虽然我知道这个世界上有cospy这种无聊的行为,但是谁也不至于这二半夜的在小树林里玩cospy吧?况且此君的行走轨迹,白痴都能看出来他并非凡人啊。我心想完了,碰上真的白无常了,我这还毛灵魂出体啊,我这不是挂了吧?这大爷不是要来收我的吧。
我越想越害怕,特别是看到无常爷那惨白的脸,我又哆嗦成了刺猬。
而无常爷呢,刚才仿佛一直目的明确的前行,并没有注意到林路边上还有我这个小虾米。

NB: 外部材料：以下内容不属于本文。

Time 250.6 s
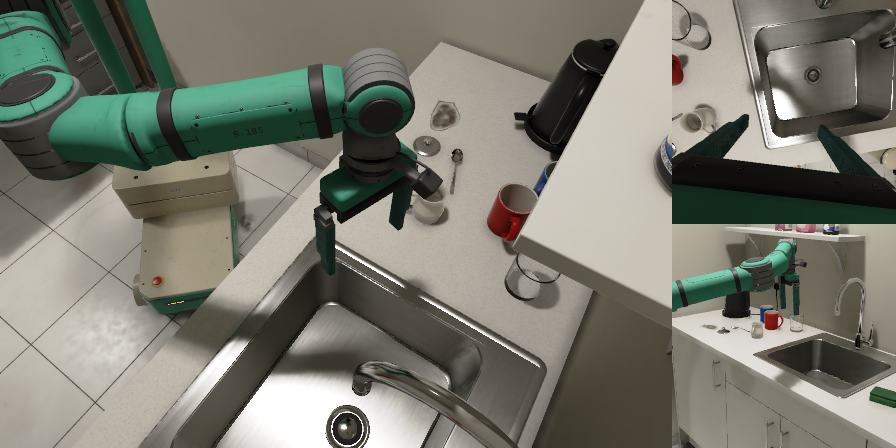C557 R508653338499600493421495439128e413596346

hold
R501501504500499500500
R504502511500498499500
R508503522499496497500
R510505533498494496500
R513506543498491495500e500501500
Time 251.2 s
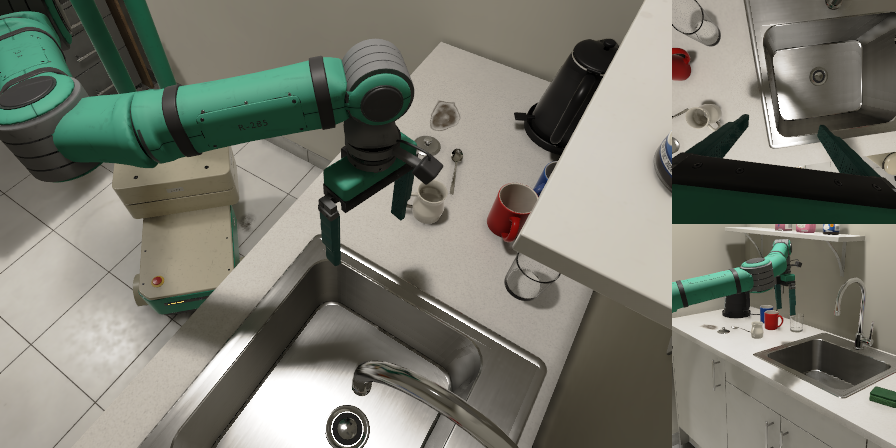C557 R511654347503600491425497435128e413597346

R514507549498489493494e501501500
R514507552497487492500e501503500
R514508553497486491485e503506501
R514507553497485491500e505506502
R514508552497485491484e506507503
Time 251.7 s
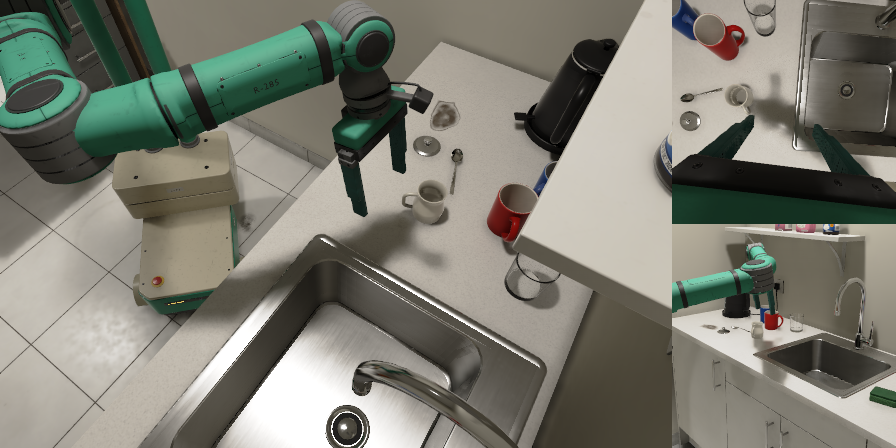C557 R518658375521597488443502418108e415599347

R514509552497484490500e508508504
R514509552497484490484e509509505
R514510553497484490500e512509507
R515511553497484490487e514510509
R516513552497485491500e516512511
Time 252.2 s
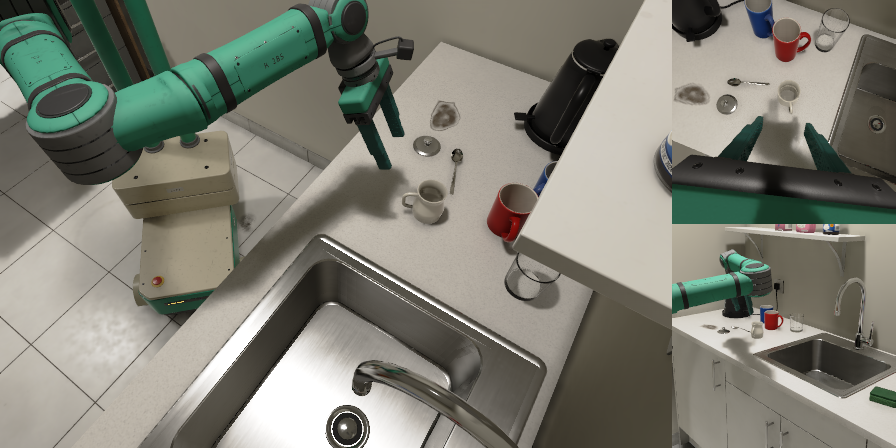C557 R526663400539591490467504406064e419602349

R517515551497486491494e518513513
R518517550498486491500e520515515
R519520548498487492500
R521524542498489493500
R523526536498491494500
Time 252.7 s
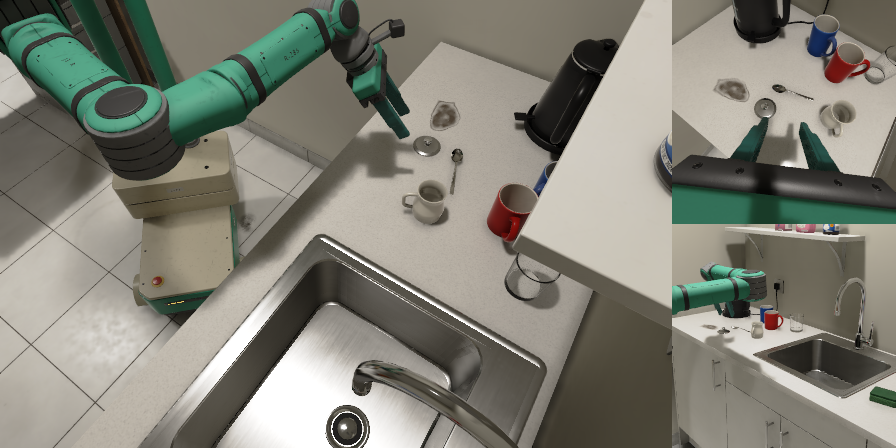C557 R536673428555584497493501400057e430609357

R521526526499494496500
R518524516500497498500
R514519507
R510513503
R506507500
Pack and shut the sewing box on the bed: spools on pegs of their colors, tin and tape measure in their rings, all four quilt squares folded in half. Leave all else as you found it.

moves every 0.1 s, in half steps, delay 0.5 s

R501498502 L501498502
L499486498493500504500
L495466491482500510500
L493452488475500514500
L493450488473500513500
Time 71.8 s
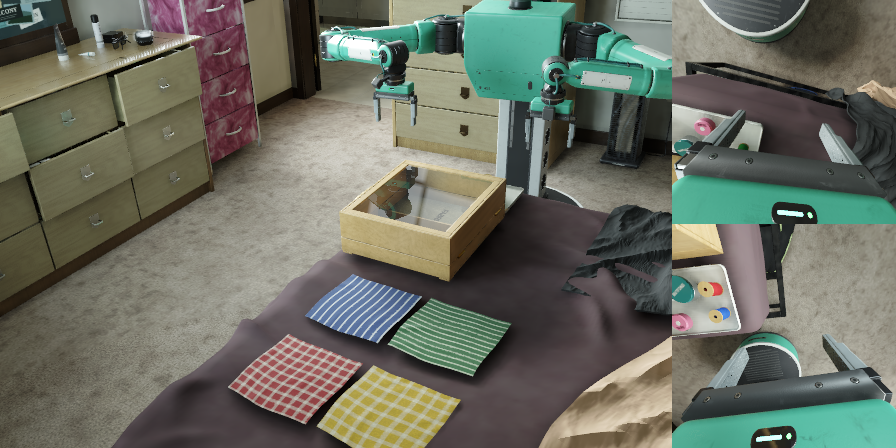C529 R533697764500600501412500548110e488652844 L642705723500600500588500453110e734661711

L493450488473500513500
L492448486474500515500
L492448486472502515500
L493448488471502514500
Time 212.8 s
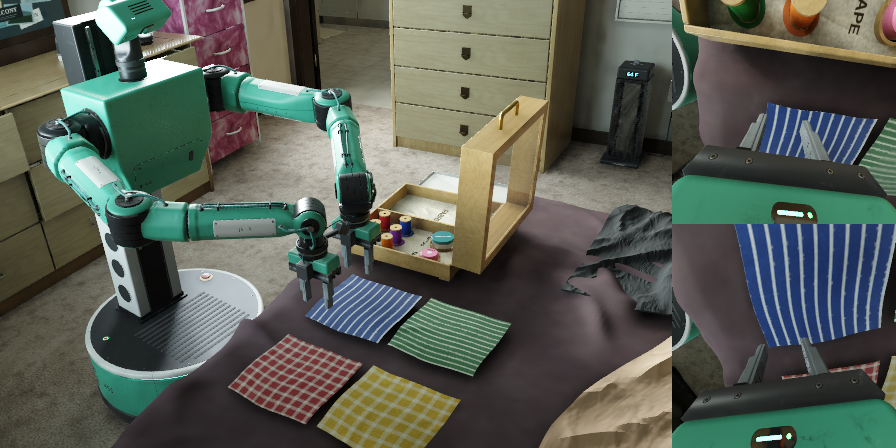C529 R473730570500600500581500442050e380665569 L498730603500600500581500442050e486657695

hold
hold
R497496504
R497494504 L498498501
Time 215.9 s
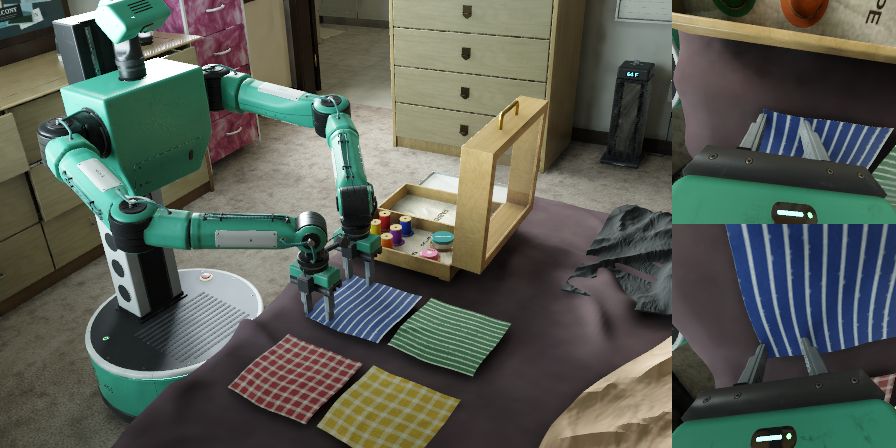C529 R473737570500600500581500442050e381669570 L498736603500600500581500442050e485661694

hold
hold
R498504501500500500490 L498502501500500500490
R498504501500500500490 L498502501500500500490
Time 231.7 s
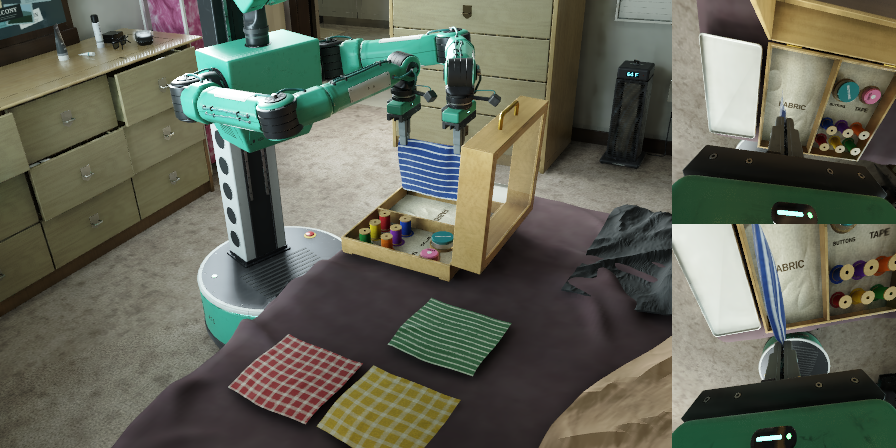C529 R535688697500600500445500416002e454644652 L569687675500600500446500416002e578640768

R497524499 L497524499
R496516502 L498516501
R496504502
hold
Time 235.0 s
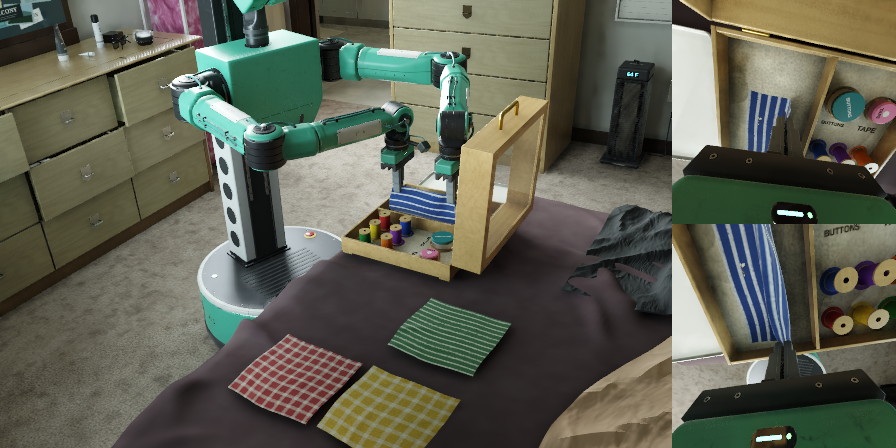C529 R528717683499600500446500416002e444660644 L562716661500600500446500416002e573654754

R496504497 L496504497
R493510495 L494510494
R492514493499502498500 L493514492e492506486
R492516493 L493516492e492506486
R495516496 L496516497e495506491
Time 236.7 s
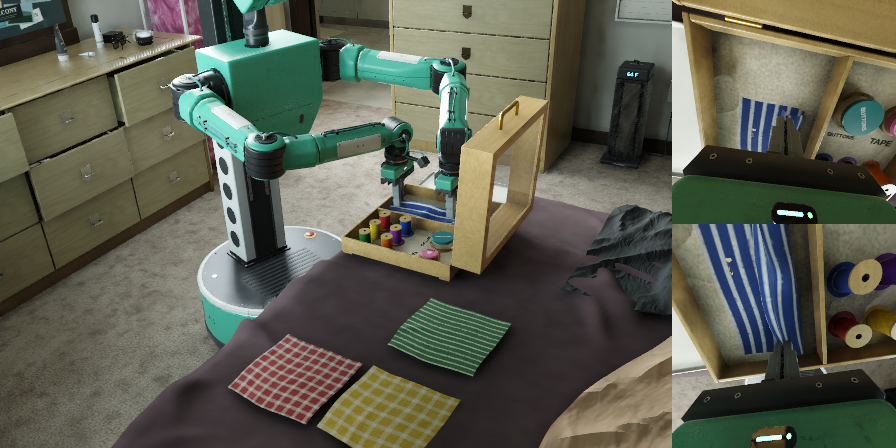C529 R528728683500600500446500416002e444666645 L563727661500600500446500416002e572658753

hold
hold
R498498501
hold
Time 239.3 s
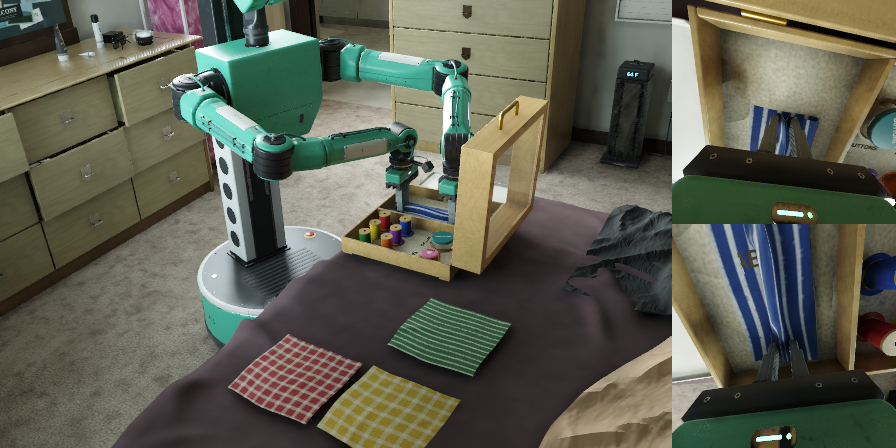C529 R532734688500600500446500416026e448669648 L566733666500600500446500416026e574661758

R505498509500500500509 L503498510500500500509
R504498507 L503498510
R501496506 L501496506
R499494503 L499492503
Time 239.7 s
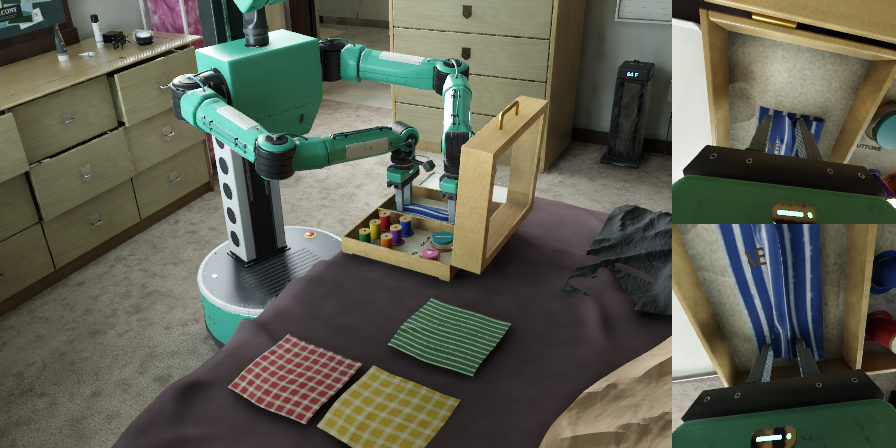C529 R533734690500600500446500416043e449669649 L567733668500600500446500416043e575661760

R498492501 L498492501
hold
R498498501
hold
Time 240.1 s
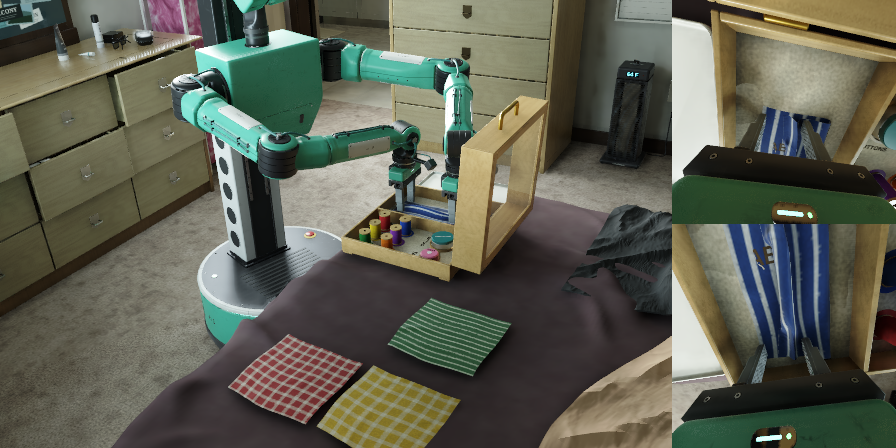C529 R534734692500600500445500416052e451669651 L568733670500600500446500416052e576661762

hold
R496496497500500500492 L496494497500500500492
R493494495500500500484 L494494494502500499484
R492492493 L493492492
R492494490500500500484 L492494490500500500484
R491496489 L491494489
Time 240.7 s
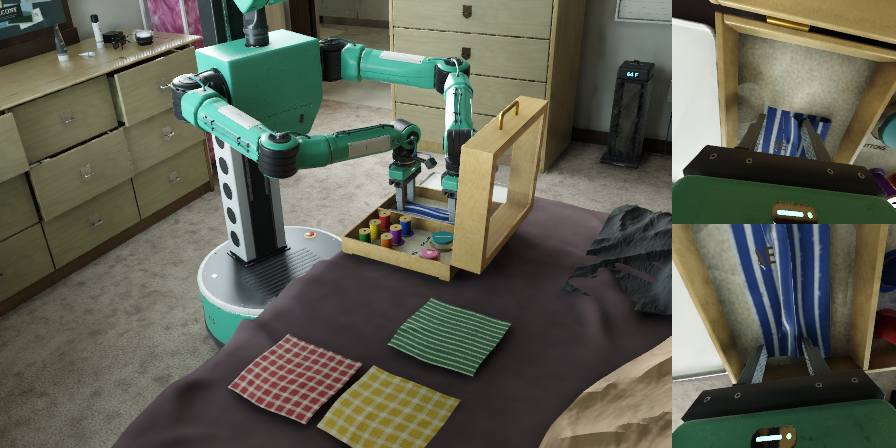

当走到我的身边的时候,突然感觉到周围的异常,侧目一下瞟见了我,那没有黑瞳的白眼和我的双目对视的一刹那,一种强烈的毛骨悚然感弄得我全身酥麻,吓得我大叫一声“卧槽!”而令我完全没有想到的是,另一个“卧槽”几乎和我的那个“卧槽”同时从白无常的嘴里发出,紧接着,只见和关公胡须一样长的血红大舌头被白无常一个没搂住从嘴里掉了出来,像标准领带一样舌尖正好垂到白无常腰带的正中间。
这一幕骇人的情形真是差点给我吓得背过气去。但是,很明显,我听得出白无常的“卧槽”和我的“卧槽”完完全全是一个语调,也就是说,他和我一样都吓了一大跳,这种纳闷的感觉陡然降低了我的害怕程度,本来已经像灌了铅的腿竟然没有让我倒下去,反而有了一丝丝的缓解。
双方惊愕之后,白无常将嘴巴一抽,就把他的大舌头卷了上去,也不知道他的嘴有多大,能含住那么大的舌头,也许有他是咽进了肚子里。而后,他看看天上的月亮,又转头看了看我。紧接着就又是一个让我菊花一紧的画面,只见白无常眼睛一翻,眼珠子一下子掉了个个,从那白白的眼球后面竟然翻出了一双像正常人一样的黑眸子,然后他又看看天上的月亮,又转头看了看我,看样子非常的疑惑,因为他看过我后很明显地皱了皱眉又轻轻摇了摇头,那就是人摸不清头脑的时候的自然反应啊。而后,他明显不想理我,又把眼珠子翻成了一码儿白,转身就走。
而此时的我,也不知道哪里来的傻劲儿,竟然想叫住白无常。
“那个……请问”,伴随着我这个还没说完的问句,我竟然傻傻的提步伸手向白无常走去。只见白无常忽地转身,立眉狞目,“哈”的大吼一声,顺势把他的鸡毛掸子拂尘棍像着我的胸前打了出来。虽然那棍子并没有触碰到我,但是我感觉到一股子强大的冲击波撞击在了我的胸前,紧接着我就被打飞了出去,重重地撞在了一个小树的树干上。
完全没有武侠片那种某人被人打出去后,把后面的大树撞断或者把一面钢筋混凝土的墙撞穿的效果。小树就是抖了抖,而后我就和几片树叶一起掉在了地上,只是我是摔,树叶是落。
我也没有像武侠片里那样口吐鲜血,只是胸口火辣辣的疼,就像当年装逼一口喝进半斤50度小烧,而后躺在救护车里那种求死不能的感觉。
白无常见把我打飞了,而且看样子我一时半会儿也起不来。就收了招式,恢复了笑容,转身向着我的来时路悠哉悠哉地走了。,。